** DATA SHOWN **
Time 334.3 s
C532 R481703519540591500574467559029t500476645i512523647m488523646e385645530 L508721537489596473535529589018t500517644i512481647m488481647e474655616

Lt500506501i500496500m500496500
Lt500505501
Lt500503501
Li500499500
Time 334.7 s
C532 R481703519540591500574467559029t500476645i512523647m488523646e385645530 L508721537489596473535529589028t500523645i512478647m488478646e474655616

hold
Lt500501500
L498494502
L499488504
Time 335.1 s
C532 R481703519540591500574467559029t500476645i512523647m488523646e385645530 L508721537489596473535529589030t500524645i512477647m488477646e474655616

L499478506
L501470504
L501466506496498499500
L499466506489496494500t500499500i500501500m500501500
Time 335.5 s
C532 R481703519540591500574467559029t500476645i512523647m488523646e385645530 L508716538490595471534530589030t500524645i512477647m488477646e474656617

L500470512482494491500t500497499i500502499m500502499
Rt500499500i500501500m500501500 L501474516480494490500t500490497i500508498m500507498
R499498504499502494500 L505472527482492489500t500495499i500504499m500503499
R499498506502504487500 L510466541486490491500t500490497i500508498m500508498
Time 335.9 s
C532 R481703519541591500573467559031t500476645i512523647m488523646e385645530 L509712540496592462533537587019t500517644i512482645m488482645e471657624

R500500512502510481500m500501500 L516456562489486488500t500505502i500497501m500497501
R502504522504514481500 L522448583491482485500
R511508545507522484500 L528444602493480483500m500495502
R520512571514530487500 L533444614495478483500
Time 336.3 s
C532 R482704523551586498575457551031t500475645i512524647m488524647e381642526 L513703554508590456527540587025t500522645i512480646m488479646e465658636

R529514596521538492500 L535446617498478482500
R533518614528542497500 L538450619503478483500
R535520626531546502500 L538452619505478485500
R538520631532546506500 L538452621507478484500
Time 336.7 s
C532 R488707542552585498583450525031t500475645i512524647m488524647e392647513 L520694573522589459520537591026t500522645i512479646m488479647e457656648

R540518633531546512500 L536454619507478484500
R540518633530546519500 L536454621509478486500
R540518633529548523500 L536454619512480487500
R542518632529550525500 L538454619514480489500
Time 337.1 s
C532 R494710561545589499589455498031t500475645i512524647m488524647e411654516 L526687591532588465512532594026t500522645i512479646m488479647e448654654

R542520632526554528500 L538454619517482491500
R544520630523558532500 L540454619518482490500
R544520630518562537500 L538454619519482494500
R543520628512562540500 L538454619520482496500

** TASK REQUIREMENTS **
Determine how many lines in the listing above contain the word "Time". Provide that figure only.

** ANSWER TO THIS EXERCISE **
8